Pemantauan dan tindak lanjut

Belum ada terapi obat yang ditetapkan, dan penanganan berfokus pada pemantauan, deteksi dini, edukasi pasien, dan pengurangan risiko.

Tindak lanjut dermatologi: pemeriksaan kulit seluruh tubuh setiap enam bulan pada sindrom FAMMM¹⁾.
Tindak lanjut oftalmologi: pemeriksaan rutin dengan pupil dilebarkan. Pemantauan dengan OCT dan USG.
Dokumentasi foto seluruh tubuh: kombinasi fotografi digital dan dermoskopi³⁾.

Intervensi bedah

Dilakukan untuk lesi yang mengancam fungsi penglihatan atau menunjukkan transformasi ganas.

Q Lesi apa yang harus dibiopsi?

Lesi yang menunjukkan perubahan berdasarkan kriteria ABCDE (terutama E: evolusi), lesi baru yang tumbuh cepat, lesi dengan perdarahan atau ulserasi, serta lesi yang menunjukkan pola atipikal pada dermoskopi merupakan kandidat biopsi. Karena 34–61% melanoma pada pasien dengan sindrom nevus displastik hanya ditemukan أثناء tindak lanjut dengan fotografi seluruh tubuh³⁾, pencatatan digital yang teratur untuk semua lesi sangat penting.

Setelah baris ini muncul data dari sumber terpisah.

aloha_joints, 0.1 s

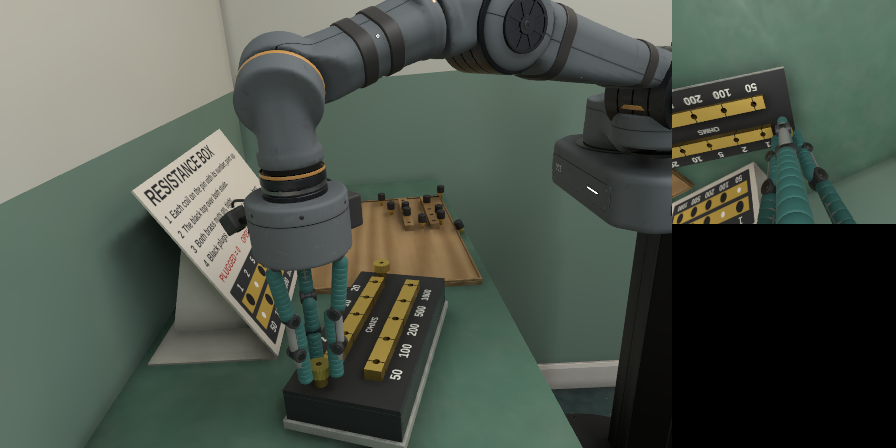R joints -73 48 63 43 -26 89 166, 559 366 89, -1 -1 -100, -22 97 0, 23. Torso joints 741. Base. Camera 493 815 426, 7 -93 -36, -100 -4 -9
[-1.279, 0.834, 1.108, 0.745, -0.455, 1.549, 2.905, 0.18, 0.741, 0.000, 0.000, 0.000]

6. Patofisiologi dan mekanisme terperinci terjadinya penyakit

Dasar molekuler sindrom nevus displastik terutama dipahami melalui gen CDKN2A.

Gen CDKN2A memiliki empat ekson (1a, 1b, 2, 3) dan, melalui splicing alternatif, mengode dua protein penekan tumor yang berbeda¹⁾.

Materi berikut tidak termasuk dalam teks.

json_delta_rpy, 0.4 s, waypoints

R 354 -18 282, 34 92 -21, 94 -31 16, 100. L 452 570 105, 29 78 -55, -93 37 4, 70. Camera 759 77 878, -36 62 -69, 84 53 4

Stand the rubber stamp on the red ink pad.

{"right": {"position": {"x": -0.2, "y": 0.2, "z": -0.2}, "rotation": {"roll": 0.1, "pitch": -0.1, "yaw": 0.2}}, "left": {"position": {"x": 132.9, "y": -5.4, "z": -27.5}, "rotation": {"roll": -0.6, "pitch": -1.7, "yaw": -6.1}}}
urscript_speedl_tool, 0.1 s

p16INK4A (ekson 1a, 2, 3): menghambat CDK4/6 dan mendorong penghentian fase G1 melalui jalur Rb.
p14ARF (ekson 1b, 2, 3): menghambat MDM2 dan membantu menstabilkan p53 serta mempertahankan fungsi penekan tumor.

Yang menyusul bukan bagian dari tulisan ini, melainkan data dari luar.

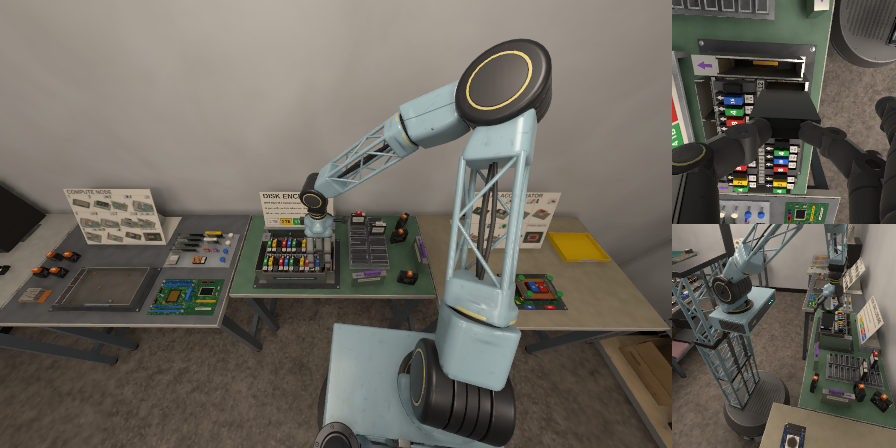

Gangguan pengendalian siklus sel dan peningkatan kelangsungan hidup melanosit akibat mutasi CDKN2A menyebabkan peningkatan kerentanan terhadap melanoma.

Patofisiologi melanoma okular (melanoma uveal) berbeda; mutasi aktivasi dini pada GNAQ/GNA11 dan hilangnya BAP1 secara sekunder memainkan peran utama. Kedua penyakit memiliki pendorong molekuler yang berbeda, tetapi berbagi mekanisme yang konvergen berupa gangguan regulasi siklus sel dan perbaikan DNA yang terganggu.

7. Penelitian terbaru dan prospek masa depan (laporan tahap penelitian)

Fenotipe klinis CDKN2A p14ARF

Bray dkk. (2025) melaporkan pasien dengan mutasi CDKN2A p14ARF saja (p16INK4A normal) dan mengonfirmasi bahwa delesi exon 1b menyebabkan hilangnya protein penekan tumor p14ARF¹⁾. Pedoman NCCN juga merekomendasikan surveilans dengan MRI otak dan MRI seluruh tubuh bagi pembawa mutasi p14ARF.

Biomarker PRAME

Dalam penelitian Costa dkk. (2023), PRAME hampir tidak diekspresikan pada nevus displastik, sehingga menunjukkan kegunaannya sebagai penanda untuk membedakan melanoma dan nevus displastik²⁾. Hanya 5 dari 24 nevus displastik derajat tinggi yang menunjukkan ekspresi fokal.

Deteksi dini melalui foto seluruh tubuh

Pada pasien sindrom nevus displastik dengan 645 lesi melanositik, tindak lanjut dengan foto seluruh tubuh memungkinkan diagnosis dini 3 melanoma baru (1 melanoma superficial spreading dan 2 melanoma in situ)³⁾. Ditunjukkan bahwa TBM yang mencakup semua lesi berpigmen berkontribusi pada peningkatan akurasi diagnosis.

8. Referensi

Bray JK, Thurman SA, Riegert-Johnson D, Muthusamy K, Sluzevich J. A case of hereditary CDKN2A p14ARF melanoma and dysplastic nevi. JAAD case reports. 2025;61:12-14. doi:10.1016/j.jdcr.2025.04.026. PMID:40530172; PMCID:PMC12173685.
Costa PRM, Vieira-Damiani G, Stelini RF, Ferreira LÁ, Cintra ML, Teixeira F.. The texture of collagen and immunoexpression of PRAME in dysplastic nevus syndrome lesions: relationship with melanoma. An Bras Dermatol. 2023;98(1):128-130. doi:10.1016/j.abd.2022.02.002. PMID:36369201; PMCID:PMC9837641.
Abrahão-Machado LF, et al. Synchronous and metachronous melanomas diagnosed at early stages in a patient with dysplastic nevus syndrome. An Bras Dermatol. 2023;98(4):556-558.